Lorsqu'un incendie de cinq alarmes a ravagé le Wang Fuk Court de Hong Kong, à Tai Po, le mercredi 26 novembre 2025, la ville a connu son incendie le plus meurtrier depuis plus de six décennies. Au moins 44 personnes ont perdu la vie, 58 ont été blessées et 279 étaient portées disparues dans l'immédiat après-coup. Parmi les victimes figure un pompier mort en service.
L'ampleur de la tragédie a choqué la ville et ravivé les inquiétudes de longue date concernant la capacité de Hong Kong à répondre aux incendies d'immeubles de grande hauteur – un défi intrinsèquement complexe dans l'un des environnements urbains les plus verticaux au monde. Les échelles de pompiers n'atteignent qu'une hauteur limitée, la fumée dense obstrue la visibilité, les résidents des étages supérieurs sont souvent confrontés à des coupures de communication, et les pompiers doivent monter des dizaines d'étages avant de pouvoir commencer les opérations intérieures.
Cet événement a souligné une vérité structurelle : à mesure que les villes s'élèvent, les stratégies traditionnelles de lutte contre les incendies peinent à suivre le rythme. Et c'est dans cet écart grandissant que les drones – déjà utilisés sous diverses formes d'intervention d'urgence – s'avèrent être l'un des renforts les plus prometteurs.
Les drones sont devenus l'un des outils les plus efficaces pour fournir ce type de perspective en temps réel et à haute altitude que les équipes au sol ne peuvent pas atteindre.
Lors d'un incendie en hauteur, chaque minute passée à localiser l'étage exact du sinistre peut coûter des vies. Un drone peut s'élever en quelques secondes vers les niveaux supérieurs de l'immeuble, localiser les flammes actives et transmettre immédiatement des données visuelles et thermiques – éliminant les conjectures et permettant aux équipes au sol de se déployer de manière plus stratégique.
Les incendies dans les immeubles de grande hauteur se propagent souvent rapidement à travers les matériaux de façade, les gaines techniques, l'isolation extérieure ou les joints de fenêtres fissurés. Les drones à imagerie thermique peuvent suivre instantanément cette expansion vers le haut ou vers le bas, aidant les commandants à décider quand évacuer les étages adjacents et quand rediriger les ressources pour stopper la propagation verticale.

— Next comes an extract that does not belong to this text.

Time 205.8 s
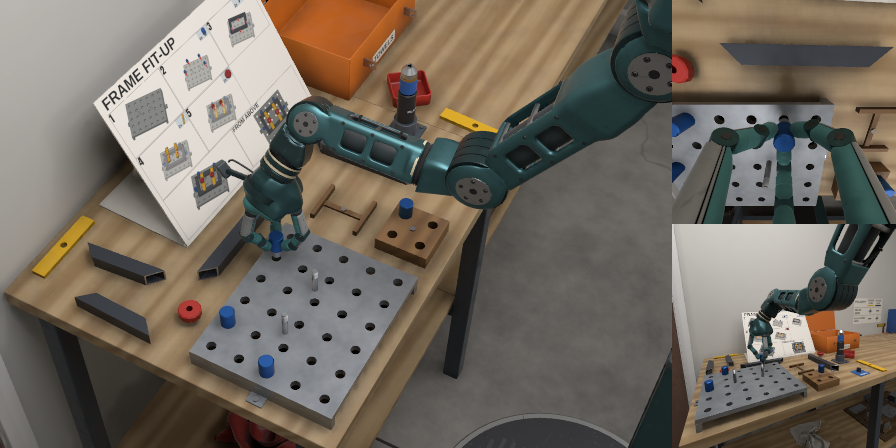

En combinant des caméras RVB avec des capteurs thermiques, les drones peuvent créer une carte thermique externe de la structure, montrant où les températures culminent et quelles unités peuvent contenir des personnes piégées. Ils peuvent également évaluer les schémas de concentration de fumée, aidant les pompiers à anticiper les risques d'embrasement généralisé et les zones d'effondrement.